Laura Lamson (May 2, 1948 – October 13, 2008) was an American screenwriter and university lecturer who was based in England throughout her career. Her most successful work was her adaptation of The Men's Room for the BBC.
Born Laura Lamson Kerstetter in Berea, Ohio, she spent much of her early life living around the Midwest. The only daughter of William and Leona Kerstetter, she had one sibling, a brother, William Jr. The family moved often as her father, a university professor, took jobs at various universities. They finally settled in Greencastle, Indiana in 1962 when her father became president of DePauw University. Lamson returned to Ohio to study English and psychology at Ohio Wesleyan University. She spent a year studying in England where she met Christopher King and the couple married shortly afterwards in 1970 in Greencastle.
Lamson and King settled in England, where she began work in the media and he worked as a television director. She worked in London as a script reader for Columbia Pictures in 1980. Soon after, she began focusing upon script writing and one of her first screenplays was a feature film adaptation of Elizabeth Smart's poem By Grand Central Station I Sat Down and Wept. Despite interest from various producers, the film was never made. However, the quality of the script opened doors for Lamson.

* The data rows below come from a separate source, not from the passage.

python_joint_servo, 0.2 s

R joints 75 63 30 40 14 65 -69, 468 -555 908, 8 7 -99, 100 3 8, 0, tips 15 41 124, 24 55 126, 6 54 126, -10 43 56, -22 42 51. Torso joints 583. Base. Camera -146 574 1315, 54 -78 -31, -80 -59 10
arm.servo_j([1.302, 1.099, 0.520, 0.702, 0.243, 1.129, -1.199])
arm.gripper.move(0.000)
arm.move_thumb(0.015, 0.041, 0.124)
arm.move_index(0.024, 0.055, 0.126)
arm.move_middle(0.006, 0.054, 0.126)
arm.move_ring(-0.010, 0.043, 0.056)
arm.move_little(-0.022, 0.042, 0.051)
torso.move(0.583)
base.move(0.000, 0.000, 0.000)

She and King divorced in 1986 and she brought up their two young sons, Matthew and Jamie, as a single parent. Matthew is a television producer and Jamie is an actor. In the early 1990s she found success with an adaptation of Ann Oakley's 1989 book The Men's Room starring Dame Harriet Walter, detailing sexual impulses in the workplace. Leading actor Bill Nighy, who played Mark Carleton, said the mini-series launched his career. The five-part series for the BBC was well received by both the press and the public.